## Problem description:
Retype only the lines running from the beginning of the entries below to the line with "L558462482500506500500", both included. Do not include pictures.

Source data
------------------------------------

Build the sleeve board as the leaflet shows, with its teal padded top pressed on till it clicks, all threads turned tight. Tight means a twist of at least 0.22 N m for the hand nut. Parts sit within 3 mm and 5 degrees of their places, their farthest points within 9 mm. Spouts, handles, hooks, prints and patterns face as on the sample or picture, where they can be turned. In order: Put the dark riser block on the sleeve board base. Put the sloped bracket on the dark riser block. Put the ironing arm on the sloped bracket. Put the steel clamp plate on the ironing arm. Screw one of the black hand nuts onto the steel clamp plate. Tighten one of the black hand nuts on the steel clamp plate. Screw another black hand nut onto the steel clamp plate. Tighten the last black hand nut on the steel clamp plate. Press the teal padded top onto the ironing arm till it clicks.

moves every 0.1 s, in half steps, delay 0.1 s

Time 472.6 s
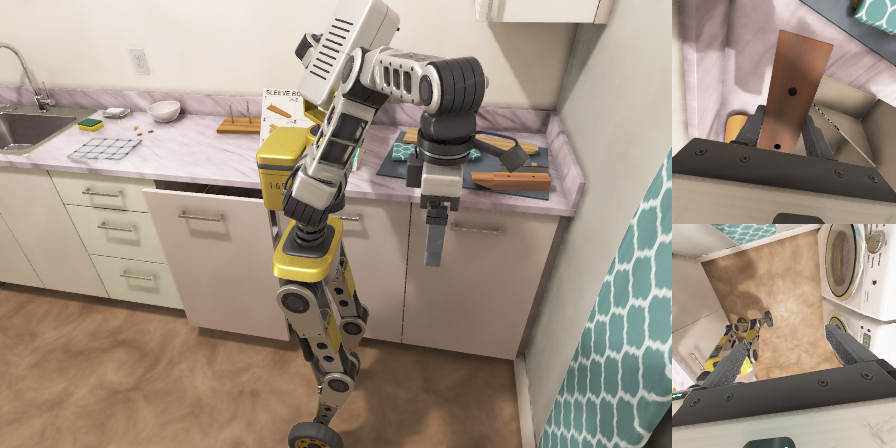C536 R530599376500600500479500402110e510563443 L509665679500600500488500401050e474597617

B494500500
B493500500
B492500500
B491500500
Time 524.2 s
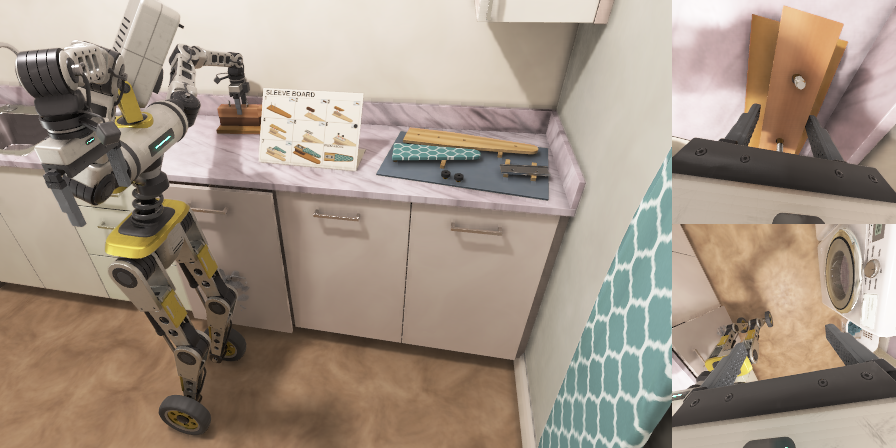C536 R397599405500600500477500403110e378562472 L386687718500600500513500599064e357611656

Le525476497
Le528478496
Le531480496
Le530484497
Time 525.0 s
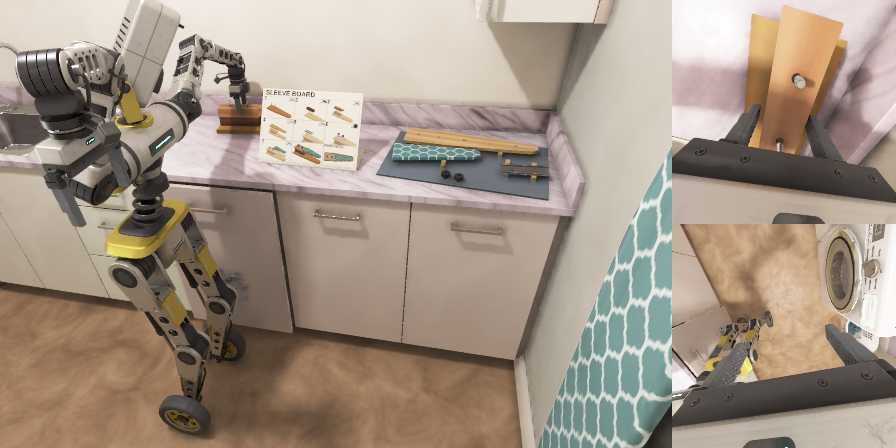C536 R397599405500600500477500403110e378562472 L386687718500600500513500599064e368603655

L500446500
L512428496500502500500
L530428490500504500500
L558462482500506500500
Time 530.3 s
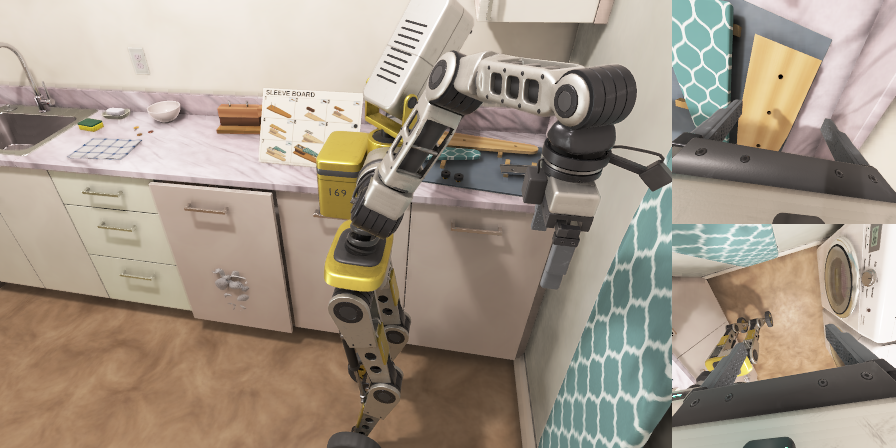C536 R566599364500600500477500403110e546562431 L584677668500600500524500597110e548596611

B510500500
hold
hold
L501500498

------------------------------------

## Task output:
Build the sleeve board as the leaflet shows, with its teal padded top pressed on till it clicks, all threads turned tight. Tight means a twist of at least 0.22 N m for the hand nut. Parts sit within 3 mm and 5 degrees of their places, their farthest points within 9 mm. Spouts, handles, hooks, prints and patterns face as on the sample or picture, where they can be turned. In order: Put the dark riser block on the sleeve board base. Put the sloped bracket on the dark riser block. Put the ironing arm on the sloped bracket. Put the steel clamp plate on the ironing arm. Screw one of the black hand nuts onto the steel clamp plate. Tighten one of the black hand nuts on the steel clamp plate. Screw another black hand nut onto the steel clamp plate. Tighten the last black hand nut on the steel clamp plate. Press the teal padded top onto the ironing arm till it clicks.

moves every 0.1 s, in half steps, delay 0.1 s

Time 472.6 s
C536 R530599376500600500479500402110e510563443 L509665679500600500488500401050e474597617

B494500500
B493500500
B492500500
B491500500
Time 524.2 s
C536 R397599405500600500477500403110e378562472 L386687718500600500513500599064e357611656

Le525476497
Le528478496
Le531480496
Le530484497
Time 525.0 s
C536 R397599405500600500477500403110e378562472 L386687718500600500513500599064e368603655

L500446500
L512428496500502500500
L530428490500504500500
L558462482500506500500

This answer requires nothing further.